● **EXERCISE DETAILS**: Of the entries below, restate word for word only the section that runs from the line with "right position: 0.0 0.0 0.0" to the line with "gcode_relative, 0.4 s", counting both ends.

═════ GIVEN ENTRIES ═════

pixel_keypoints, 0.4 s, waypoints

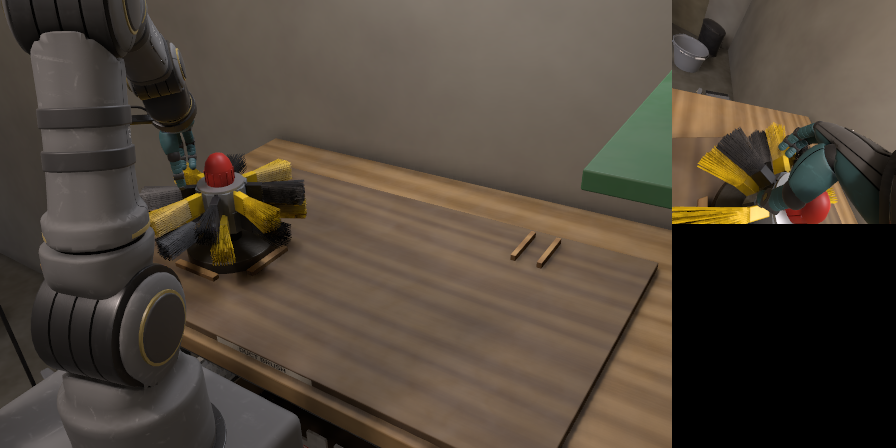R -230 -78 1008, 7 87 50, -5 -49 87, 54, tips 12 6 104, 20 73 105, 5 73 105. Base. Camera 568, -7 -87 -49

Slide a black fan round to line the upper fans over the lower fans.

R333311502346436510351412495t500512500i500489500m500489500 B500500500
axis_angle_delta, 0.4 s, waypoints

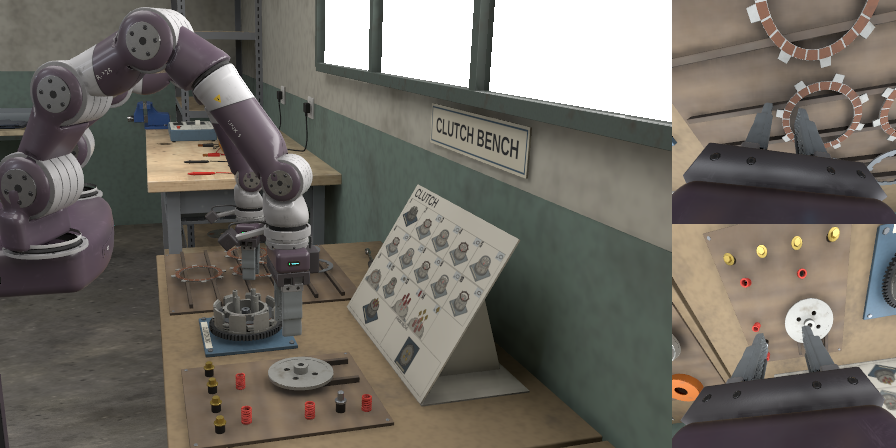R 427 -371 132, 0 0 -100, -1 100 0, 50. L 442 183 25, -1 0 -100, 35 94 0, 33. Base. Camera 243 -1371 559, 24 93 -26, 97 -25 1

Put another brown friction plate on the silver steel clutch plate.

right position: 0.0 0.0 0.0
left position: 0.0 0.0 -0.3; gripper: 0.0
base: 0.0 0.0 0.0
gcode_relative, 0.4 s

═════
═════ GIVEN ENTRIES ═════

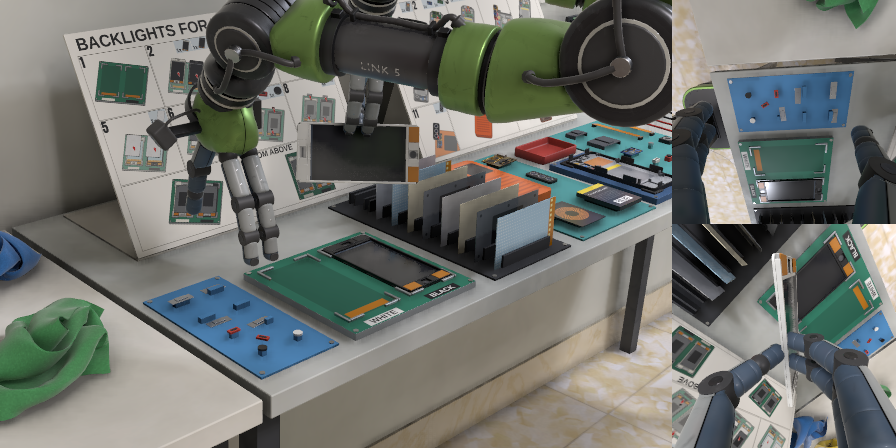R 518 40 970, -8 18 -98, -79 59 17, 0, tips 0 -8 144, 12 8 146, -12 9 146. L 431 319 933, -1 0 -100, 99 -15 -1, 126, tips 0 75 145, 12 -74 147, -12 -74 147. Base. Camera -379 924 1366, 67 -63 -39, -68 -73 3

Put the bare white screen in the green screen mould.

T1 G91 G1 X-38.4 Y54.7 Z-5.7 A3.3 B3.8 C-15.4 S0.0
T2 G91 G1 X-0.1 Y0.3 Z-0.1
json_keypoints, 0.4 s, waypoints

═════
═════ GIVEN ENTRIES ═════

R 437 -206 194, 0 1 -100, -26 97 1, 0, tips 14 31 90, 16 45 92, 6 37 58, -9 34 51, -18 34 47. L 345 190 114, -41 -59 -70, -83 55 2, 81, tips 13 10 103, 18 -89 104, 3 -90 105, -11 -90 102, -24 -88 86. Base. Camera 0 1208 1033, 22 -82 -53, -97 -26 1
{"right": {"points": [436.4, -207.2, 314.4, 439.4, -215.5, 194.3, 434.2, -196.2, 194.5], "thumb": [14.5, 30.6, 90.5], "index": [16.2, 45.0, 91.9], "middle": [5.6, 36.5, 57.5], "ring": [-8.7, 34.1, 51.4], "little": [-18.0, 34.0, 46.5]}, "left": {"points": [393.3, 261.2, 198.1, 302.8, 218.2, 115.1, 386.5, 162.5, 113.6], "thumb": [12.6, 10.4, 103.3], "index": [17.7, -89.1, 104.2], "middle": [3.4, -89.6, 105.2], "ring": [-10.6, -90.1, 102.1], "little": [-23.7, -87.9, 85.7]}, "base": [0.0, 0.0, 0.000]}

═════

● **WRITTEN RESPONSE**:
right position: 0.0 0.0 0.0
left position: 0.0 0.0 -0.3; gripper: 0.0
base: 0.0 0.0 0.0
gcode_relative, 0.4 s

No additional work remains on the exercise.